As all that flashed by, I experienced a sudden, unexpectedly strong desire to go over and comfort her. That surprised me a bit, so I reflected on it. Aside from being inappropriate, presumptuous, ludicrous, foolhardy, and just downright nuts on my part, I also realized it was pungently hypocritical. I mean, I wouldn't have given a second thought toward a sobbing, dirty old homeless man. Yet, there I was, mentally fingering the possibility of offering a stranger's comfort to an attractive young woman. I sat down to eat, making sure my back was to the window, and put on my iPod.
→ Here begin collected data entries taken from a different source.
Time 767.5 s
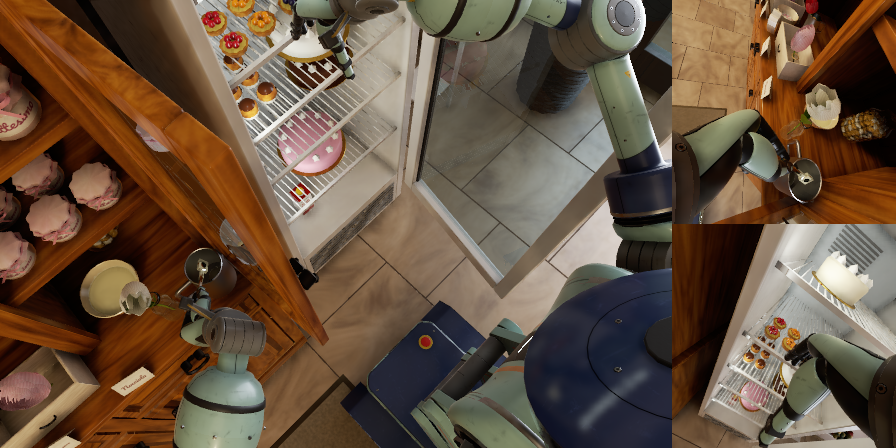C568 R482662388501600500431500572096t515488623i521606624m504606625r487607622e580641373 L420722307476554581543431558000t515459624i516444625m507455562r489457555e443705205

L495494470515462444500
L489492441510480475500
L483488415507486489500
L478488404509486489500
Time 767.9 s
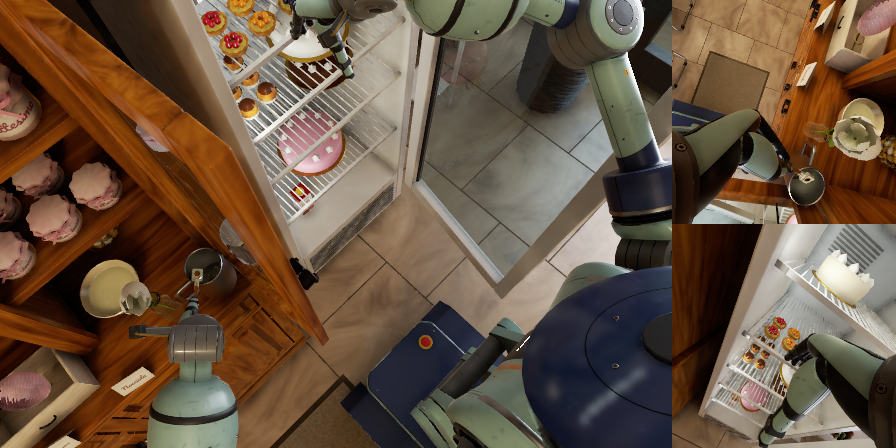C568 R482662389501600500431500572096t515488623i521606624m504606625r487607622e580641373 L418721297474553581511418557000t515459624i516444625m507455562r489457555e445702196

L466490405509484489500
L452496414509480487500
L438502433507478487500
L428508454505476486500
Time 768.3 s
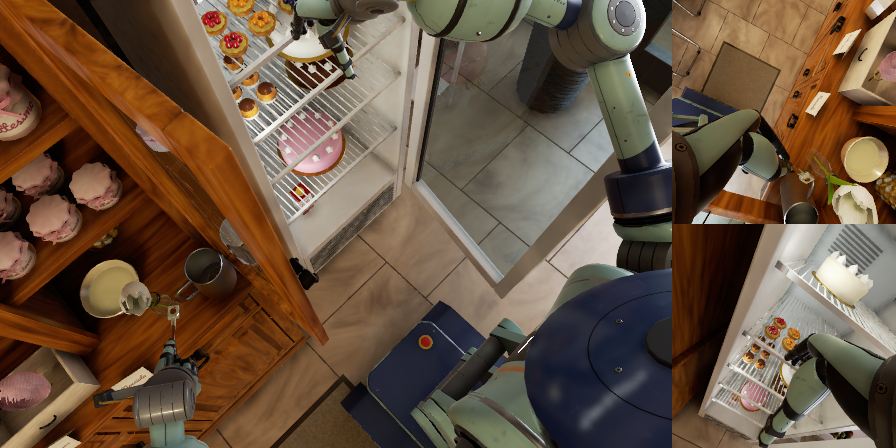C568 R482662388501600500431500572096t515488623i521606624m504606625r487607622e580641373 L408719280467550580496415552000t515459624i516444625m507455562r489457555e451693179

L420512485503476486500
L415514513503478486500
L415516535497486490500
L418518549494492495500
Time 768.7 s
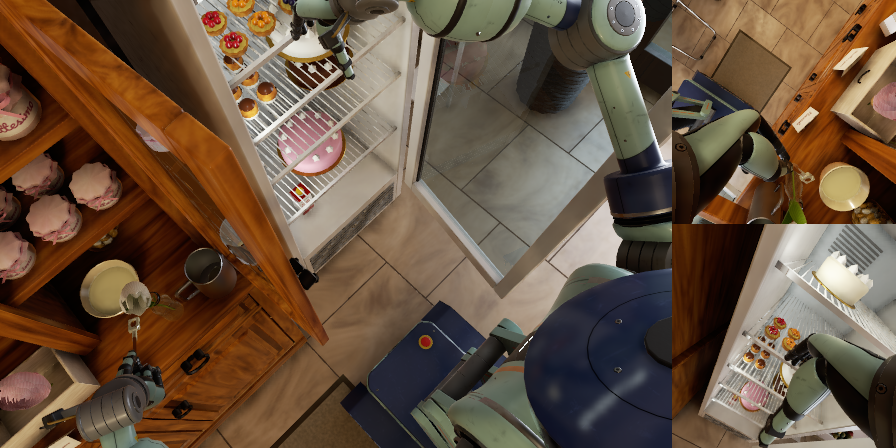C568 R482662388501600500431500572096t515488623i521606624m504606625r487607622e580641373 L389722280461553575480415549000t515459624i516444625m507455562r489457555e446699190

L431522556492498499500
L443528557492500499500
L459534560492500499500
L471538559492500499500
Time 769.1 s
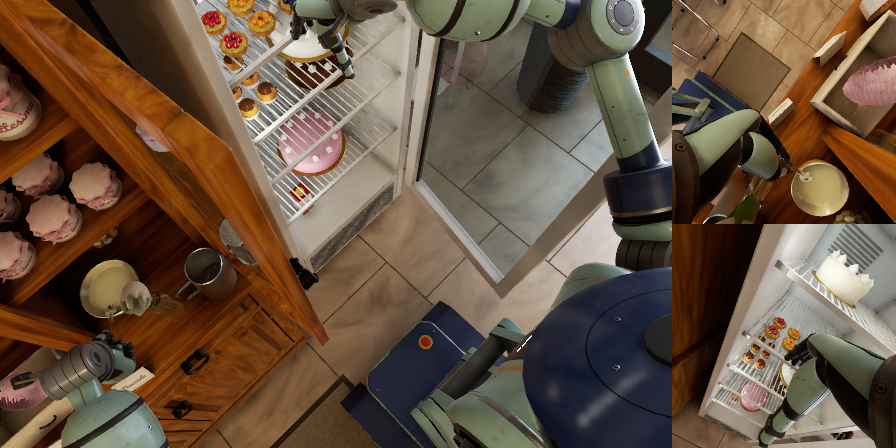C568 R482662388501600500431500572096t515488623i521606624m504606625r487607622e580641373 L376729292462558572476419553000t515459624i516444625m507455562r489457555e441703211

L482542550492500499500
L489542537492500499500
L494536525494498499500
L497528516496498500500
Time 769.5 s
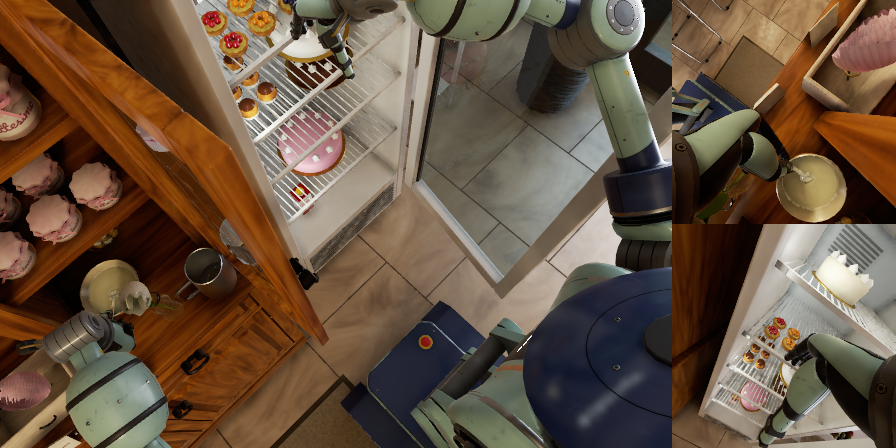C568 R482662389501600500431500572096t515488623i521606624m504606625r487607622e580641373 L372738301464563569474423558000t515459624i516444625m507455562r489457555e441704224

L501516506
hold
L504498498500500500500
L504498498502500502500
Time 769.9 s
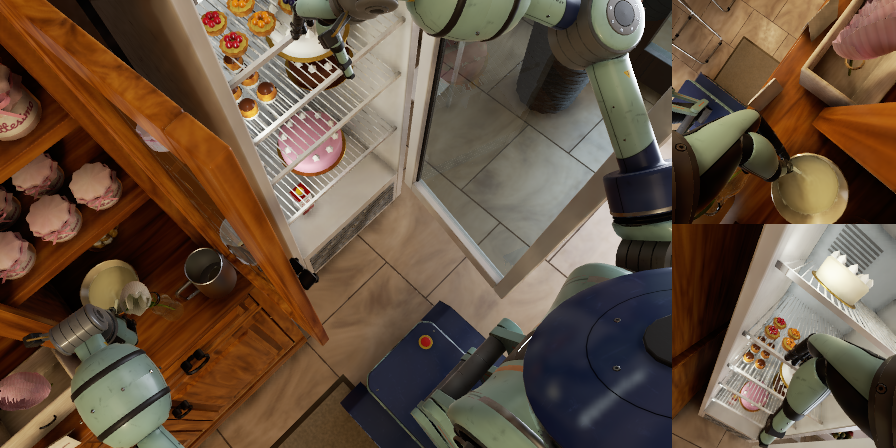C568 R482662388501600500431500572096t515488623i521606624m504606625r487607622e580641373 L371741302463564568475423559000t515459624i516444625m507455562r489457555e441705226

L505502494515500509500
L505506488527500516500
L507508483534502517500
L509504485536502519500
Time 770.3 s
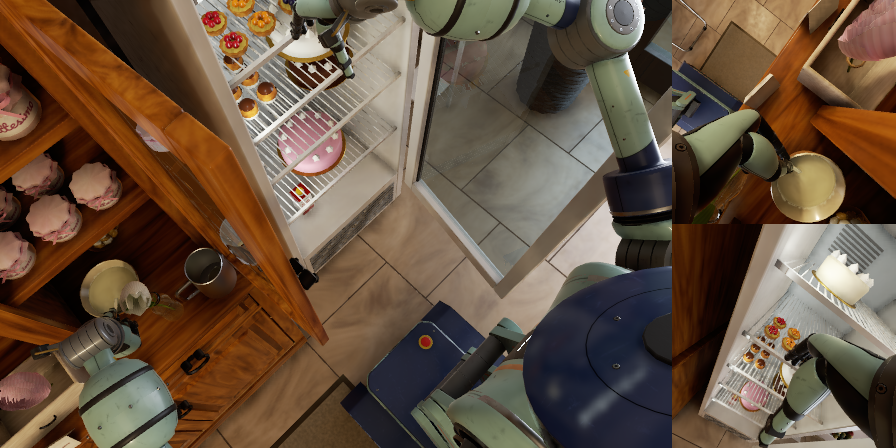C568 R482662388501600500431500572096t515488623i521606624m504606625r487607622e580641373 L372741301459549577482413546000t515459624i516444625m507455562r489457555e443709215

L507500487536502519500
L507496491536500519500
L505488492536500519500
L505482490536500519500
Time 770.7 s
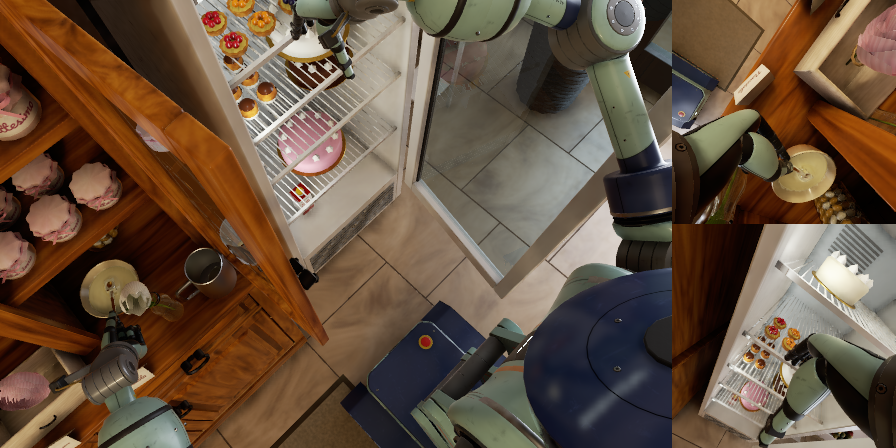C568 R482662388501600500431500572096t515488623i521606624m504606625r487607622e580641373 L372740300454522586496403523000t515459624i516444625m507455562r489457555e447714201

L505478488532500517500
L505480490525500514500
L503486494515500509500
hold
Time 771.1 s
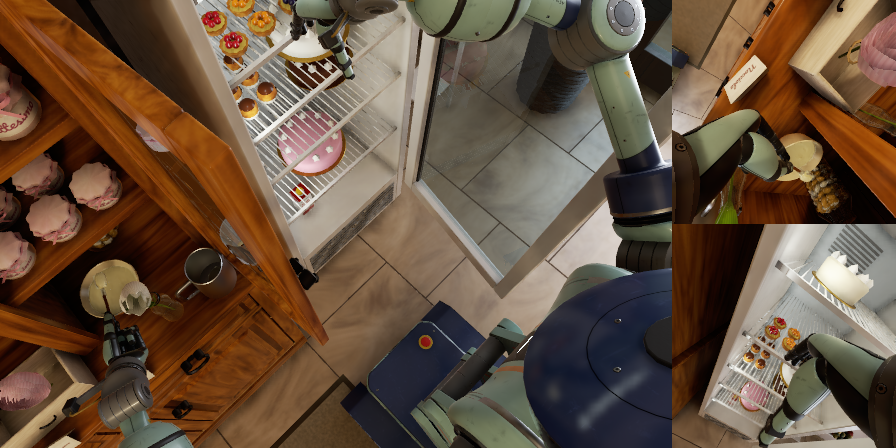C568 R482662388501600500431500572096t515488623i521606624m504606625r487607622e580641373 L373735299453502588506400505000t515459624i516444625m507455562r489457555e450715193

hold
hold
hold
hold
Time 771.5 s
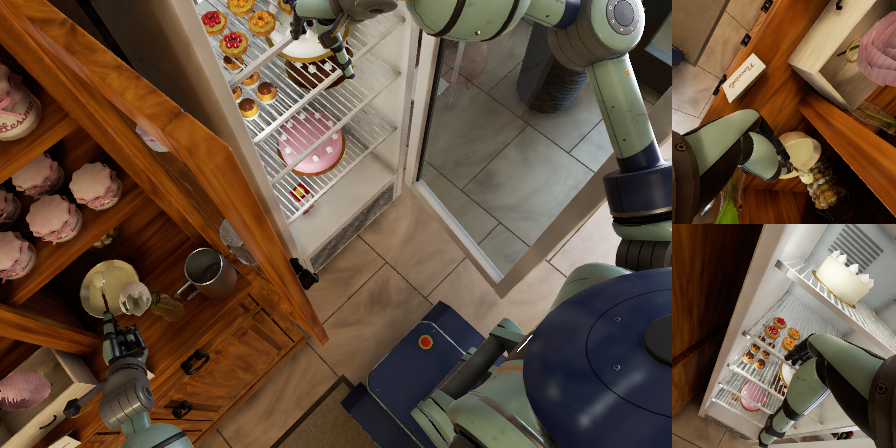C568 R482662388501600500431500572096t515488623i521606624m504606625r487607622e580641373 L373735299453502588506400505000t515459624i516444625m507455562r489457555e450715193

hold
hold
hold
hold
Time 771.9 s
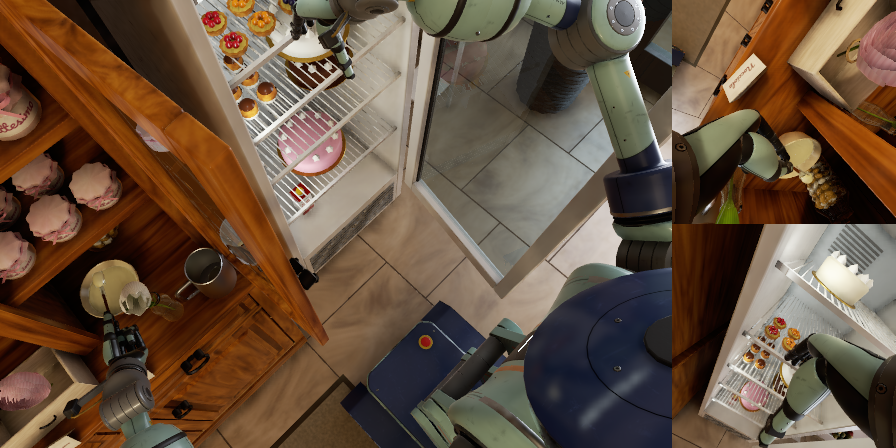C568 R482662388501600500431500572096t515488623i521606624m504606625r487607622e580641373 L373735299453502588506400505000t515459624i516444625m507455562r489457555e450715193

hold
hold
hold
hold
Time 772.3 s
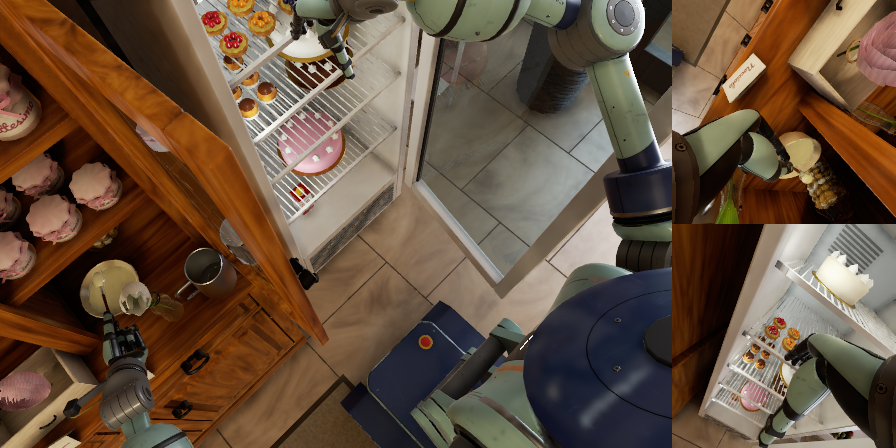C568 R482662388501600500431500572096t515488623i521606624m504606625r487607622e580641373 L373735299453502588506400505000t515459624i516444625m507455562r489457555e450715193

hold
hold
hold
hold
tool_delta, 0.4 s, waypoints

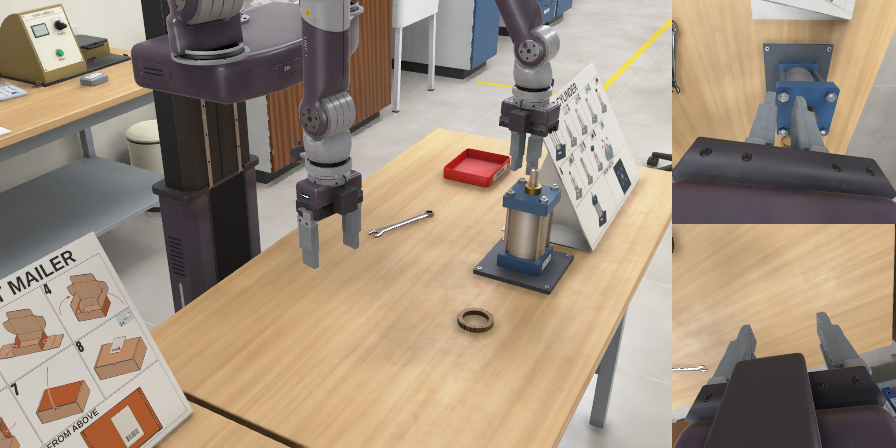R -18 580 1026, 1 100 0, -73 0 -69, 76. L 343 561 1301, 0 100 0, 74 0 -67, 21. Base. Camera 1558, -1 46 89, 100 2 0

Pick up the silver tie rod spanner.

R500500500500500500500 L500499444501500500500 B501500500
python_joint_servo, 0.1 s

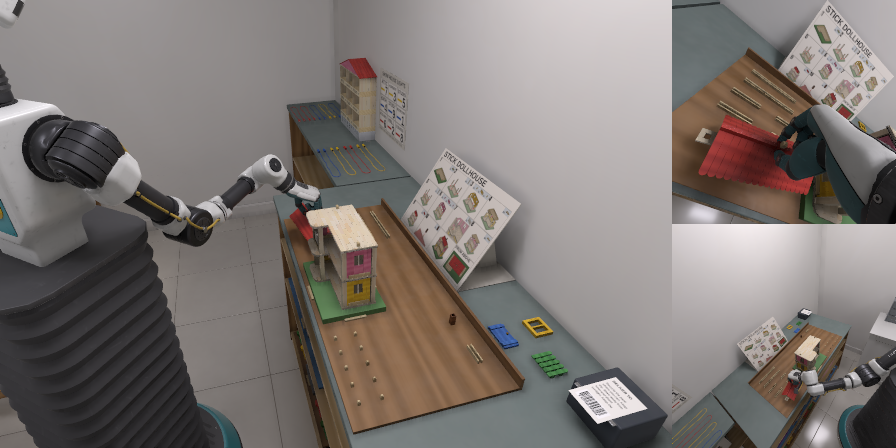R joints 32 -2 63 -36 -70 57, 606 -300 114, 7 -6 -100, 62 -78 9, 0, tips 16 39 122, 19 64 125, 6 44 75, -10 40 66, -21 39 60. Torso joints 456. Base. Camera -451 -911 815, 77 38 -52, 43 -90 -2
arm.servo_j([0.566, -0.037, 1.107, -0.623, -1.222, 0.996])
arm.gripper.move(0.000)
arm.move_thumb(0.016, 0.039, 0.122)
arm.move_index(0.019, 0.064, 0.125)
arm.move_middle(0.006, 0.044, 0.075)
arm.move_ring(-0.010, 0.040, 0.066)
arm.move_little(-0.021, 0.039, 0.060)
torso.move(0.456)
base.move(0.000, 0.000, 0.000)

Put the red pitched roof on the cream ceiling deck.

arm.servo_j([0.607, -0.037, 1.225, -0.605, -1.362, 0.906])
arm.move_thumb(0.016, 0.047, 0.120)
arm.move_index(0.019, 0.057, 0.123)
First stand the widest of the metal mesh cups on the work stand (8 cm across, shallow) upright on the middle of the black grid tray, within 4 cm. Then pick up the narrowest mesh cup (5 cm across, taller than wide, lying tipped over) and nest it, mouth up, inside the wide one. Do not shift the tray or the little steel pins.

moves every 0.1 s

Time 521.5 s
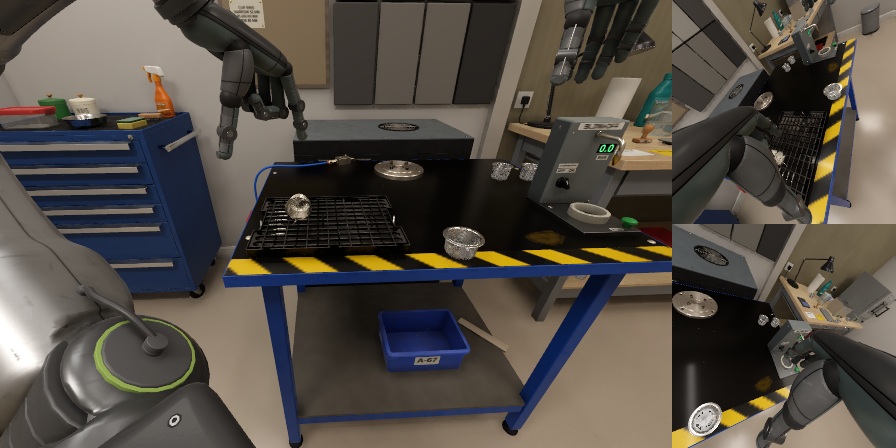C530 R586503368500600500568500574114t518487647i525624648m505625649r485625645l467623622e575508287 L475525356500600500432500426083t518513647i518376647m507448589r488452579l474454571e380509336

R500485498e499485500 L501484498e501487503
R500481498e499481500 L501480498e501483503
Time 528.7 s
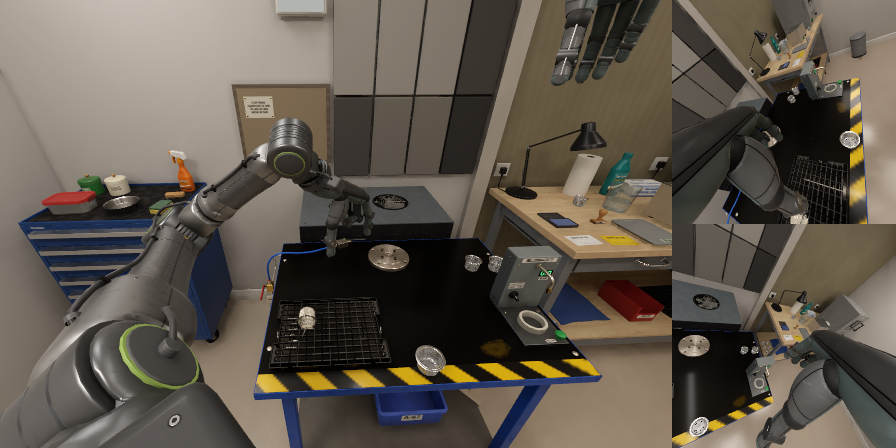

This tiny non-incident has stuck in my mind like a nick in a banister that snags your sleeve each time you use the steps. There's a whole tapestry of personal psychological associations I could weave from it, but in the end what seems to stand out to me is just how much I live in my own head. Walking through each day, I spend vast stretches of time just imagining things, embellishing the details I observe to fit my own never-ending soap opera. I guess we all do, but I do it to excess. Comforting a cute sad gal--regardless of motive--is actually doing something. I don't feel like I do much actual doing of any kind. Sometimes that bothers me.

-- mm


SUBJECT:
Tha Boyiz Famahleee
DATE:
August 10, 2006

So I'm out tonight (Wednesday, my dearly negotiated night off from daddy duty) and I get home late to find the day's artwork on the dining room table. Nothing uncommon about that, but here's one my 5.5 son drew:

The drawing ain't so great (not sure why mom looks like a cello and little sister doesn't even rate his standard, three fingered arms... though, I must say, I'm pleasantly surprised he drew me smiling and not yelling), but I do so enjoy the phonetic rendering of "My Family."